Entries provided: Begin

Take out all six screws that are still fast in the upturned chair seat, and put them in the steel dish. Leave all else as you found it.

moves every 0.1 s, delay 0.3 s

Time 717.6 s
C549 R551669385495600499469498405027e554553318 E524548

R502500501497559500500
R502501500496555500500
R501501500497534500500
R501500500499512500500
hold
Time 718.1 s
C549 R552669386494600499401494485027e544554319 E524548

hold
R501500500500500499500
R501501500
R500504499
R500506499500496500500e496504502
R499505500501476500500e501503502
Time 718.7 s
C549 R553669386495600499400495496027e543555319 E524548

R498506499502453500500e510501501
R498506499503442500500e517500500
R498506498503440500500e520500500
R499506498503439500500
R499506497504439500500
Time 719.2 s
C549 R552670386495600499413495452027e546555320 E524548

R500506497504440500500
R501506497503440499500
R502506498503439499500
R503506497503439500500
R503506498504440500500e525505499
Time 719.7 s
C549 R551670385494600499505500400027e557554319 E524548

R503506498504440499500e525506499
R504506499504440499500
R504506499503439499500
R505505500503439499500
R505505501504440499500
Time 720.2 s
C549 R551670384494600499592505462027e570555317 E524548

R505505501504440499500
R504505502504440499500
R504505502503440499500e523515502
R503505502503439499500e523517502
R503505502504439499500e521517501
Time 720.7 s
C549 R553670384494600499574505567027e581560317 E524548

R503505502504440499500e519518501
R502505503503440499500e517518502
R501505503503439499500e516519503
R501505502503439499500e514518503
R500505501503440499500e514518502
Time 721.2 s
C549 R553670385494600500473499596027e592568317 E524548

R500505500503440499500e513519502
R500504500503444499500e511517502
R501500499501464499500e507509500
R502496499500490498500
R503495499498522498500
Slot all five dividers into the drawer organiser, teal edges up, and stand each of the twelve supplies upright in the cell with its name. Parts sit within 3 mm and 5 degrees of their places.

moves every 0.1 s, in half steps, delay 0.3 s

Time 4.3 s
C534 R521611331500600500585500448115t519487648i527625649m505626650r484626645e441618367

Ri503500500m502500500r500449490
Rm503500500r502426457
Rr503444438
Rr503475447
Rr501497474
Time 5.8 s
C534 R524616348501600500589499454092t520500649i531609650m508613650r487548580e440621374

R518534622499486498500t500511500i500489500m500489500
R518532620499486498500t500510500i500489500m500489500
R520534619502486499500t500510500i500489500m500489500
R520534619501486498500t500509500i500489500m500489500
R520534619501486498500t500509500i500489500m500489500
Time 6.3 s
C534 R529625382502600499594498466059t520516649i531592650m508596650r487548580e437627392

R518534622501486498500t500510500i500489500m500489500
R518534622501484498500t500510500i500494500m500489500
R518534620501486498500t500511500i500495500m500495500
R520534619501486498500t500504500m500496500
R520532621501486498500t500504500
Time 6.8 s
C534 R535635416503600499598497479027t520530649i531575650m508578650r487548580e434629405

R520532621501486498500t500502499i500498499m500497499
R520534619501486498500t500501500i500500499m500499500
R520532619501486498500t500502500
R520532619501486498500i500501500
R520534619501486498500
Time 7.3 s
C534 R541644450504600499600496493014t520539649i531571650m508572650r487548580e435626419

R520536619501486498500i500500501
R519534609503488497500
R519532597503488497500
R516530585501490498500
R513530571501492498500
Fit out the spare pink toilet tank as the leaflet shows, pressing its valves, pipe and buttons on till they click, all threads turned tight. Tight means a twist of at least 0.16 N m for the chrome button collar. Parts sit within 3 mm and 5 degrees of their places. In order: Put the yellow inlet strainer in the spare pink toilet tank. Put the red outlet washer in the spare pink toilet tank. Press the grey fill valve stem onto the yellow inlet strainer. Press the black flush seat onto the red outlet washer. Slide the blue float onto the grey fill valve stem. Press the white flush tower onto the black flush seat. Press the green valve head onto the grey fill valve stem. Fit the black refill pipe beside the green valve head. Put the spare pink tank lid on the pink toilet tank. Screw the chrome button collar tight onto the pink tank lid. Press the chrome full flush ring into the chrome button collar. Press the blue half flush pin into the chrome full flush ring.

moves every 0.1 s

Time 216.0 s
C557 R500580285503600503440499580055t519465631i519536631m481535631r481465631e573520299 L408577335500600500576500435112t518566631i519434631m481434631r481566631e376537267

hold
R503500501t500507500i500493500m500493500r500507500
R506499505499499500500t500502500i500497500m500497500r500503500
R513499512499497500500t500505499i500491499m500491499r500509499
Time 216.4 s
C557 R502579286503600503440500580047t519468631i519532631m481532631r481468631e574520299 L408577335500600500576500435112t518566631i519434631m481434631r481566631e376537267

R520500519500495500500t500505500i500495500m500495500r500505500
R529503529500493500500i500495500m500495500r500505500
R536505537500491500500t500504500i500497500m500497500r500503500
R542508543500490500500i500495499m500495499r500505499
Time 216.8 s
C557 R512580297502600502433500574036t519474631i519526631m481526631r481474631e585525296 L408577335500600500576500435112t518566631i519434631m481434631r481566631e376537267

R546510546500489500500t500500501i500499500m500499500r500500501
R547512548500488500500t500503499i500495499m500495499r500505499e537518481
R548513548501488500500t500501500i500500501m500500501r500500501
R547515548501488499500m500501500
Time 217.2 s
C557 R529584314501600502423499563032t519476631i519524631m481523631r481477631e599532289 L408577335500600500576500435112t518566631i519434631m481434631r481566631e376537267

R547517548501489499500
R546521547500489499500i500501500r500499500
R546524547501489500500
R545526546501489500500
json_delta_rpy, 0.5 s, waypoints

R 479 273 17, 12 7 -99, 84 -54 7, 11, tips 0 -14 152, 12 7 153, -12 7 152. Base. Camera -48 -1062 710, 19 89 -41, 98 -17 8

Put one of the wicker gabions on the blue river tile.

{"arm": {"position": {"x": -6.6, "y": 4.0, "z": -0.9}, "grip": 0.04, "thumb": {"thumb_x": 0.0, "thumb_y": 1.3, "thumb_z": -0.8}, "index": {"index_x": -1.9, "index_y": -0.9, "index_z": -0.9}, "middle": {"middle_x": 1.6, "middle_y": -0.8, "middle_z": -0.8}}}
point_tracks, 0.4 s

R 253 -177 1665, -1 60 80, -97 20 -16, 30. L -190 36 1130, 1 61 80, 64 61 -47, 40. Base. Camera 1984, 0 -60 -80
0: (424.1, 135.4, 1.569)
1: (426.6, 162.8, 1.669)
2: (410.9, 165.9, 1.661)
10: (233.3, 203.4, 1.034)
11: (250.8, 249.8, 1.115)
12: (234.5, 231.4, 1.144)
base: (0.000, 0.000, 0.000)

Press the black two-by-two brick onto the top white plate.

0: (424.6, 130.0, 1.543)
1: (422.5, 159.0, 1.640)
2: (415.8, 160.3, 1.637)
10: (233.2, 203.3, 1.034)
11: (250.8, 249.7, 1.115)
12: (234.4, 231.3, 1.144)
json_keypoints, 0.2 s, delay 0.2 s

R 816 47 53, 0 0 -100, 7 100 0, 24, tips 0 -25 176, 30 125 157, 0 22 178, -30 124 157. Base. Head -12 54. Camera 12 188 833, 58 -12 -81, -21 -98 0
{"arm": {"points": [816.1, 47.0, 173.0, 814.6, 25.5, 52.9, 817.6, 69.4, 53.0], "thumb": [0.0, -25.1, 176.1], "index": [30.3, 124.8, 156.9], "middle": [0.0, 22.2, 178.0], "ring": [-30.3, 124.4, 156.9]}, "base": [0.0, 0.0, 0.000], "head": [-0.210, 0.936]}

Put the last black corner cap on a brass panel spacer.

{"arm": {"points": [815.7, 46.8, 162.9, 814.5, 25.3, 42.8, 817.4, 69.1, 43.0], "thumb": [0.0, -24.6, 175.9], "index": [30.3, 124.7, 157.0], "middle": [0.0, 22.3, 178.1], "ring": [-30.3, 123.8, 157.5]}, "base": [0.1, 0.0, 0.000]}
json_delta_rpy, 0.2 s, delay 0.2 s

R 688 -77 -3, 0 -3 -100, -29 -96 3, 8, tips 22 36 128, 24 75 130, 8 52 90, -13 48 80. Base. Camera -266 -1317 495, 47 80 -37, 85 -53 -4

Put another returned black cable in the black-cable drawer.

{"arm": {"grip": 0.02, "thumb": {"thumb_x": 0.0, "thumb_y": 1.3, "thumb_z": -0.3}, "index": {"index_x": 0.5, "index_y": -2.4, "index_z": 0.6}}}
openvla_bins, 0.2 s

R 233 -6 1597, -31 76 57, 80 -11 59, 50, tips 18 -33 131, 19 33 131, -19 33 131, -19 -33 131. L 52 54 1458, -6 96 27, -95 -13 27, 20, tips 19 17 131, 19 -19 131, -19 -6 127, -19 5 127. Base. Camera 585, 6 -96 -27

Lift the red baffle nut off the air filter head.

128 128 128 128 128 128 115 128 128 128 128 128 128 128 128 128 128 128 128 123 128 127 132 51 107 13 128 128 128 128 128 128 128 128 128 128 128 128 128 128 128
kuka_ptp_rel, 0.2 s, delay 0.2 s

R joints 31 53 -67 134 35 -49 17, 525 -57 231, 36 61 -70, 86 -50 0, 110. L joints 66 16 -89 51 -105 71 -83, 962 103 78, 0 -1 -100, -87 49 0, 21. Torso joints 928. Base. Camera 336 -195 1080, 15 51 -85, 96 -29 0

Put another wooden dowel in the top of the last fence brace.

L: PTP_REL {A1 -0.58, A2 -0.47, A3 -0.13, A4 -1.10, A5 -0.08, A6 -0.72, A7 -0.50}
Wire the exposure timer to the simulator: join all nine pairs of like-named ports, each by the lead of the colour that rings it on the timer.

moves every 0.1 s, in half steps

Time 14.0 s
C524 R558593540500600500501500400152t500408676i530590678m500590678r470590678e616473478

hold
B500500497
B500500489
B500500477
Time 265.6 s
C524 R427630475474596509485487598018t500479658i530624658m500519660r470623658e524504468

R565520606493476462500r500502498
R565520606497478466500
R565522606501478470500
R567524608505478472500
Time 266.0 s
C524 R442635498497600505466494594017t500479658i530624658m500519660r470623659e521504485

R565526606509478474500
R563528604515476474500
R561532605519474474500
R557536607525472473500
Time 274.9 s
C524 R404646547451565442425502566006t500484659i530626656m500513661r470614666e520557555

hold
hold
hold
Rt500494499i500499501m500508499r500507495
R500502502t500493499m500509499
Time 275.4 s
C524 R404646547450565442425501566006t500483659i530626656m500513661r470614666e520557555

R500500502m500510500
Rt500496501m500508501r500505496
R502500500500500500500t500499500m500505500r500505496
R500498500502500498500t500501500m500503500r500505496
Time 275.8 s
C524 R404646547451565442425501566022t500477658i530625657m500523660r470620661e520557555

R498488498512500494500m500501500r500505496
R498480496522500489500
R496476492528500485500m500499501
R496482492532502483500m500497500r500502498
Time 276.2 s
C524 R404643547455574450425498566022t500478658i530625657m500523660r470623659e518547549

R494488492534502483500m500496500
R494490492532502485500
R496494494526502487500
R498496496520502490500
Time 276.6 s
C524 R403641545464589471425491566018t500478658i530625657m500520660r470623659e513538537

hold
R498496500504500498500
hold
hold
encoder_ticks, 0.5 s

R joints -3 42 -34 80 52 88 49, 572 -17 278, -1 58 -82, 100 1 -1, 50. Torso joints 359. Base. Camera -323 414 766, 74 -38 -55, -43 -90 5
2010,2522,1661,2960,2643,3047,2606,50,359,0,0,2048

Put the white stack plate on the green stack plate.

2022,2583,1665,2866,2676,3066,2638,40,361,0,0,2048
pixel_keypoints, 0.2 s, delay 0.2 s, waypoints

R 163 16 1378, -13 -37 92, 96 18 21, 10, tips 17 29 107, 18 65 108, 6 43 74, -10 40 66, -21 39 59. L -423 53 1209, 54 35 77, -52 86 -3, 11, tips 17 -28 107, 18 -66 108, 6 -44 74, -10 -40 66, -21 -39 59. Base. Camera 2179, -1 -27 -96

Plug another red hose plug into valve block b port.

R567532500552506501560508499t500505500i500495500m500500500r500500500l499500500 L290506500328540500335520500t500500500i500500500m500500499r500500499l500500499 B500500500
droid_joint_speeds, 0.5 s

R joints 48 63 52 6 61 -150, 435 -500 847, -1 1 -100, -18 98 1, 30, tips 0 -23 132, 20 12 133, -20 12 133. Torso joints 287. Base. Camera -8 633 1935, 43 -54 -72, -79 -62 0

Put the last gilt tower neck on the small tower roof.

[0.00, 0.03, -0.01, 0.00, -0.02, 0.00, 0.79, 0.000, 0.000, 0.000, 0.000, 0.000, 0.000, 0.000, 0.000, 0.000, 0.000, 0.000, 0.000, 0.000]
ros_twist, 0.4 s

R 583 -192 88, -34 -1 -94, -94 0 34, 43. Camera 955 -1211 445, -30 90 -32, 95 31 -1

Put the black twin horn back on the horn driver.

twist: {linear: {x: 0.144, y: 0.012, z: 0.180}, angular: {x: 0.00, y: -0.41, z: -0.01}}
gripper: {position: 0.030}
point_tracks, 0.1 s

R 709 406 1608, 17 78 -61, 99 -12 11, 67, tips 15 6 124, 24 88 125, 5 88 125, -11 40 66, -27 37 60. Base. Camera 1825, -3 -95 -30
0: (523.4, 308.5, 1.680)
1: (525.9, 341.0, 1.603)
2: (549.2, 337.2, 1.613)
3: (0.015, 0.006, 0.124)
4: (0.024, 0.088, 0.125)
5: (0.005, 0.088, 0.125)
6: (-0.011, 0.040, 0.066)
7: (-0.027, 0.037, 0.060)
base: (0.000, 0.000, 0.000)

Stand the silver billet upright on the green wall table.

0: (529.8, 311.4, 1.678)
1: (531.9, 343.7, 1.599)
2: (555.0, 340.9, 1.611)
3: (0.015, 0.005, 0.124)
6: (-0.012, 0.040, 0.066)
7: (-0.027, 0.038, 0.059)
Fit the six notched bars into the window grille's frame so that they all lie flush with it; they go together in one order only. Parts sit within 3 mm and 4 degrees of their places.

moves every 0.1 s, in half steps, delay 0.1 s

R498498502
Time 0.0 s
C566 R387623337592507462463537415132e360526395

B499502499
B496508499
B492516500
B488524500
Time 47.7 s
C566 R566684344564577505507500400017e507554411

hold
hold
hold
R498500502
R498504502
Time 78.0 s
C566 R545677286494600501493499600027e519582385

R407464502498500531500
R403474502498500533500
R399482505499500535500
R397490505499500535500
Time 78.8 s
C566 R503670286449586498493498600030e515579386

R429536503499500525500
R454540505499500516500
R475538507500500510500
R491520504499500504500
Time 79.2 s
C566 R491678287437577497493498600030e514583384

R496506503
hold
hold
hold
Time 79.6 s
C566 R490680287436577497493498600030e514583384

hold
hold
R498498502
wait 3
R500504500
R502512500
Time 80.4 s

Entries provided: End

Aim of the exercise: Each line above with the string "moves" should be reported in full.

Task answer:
moves every 0.1 s, delay 0.3 s
moves every 0.1 s, in half steps, delay 0.3 s
moves every 0.1 s
moves every 0.1 s, in half steps
moves every 0.1 s, in half steps, delay 0.1 s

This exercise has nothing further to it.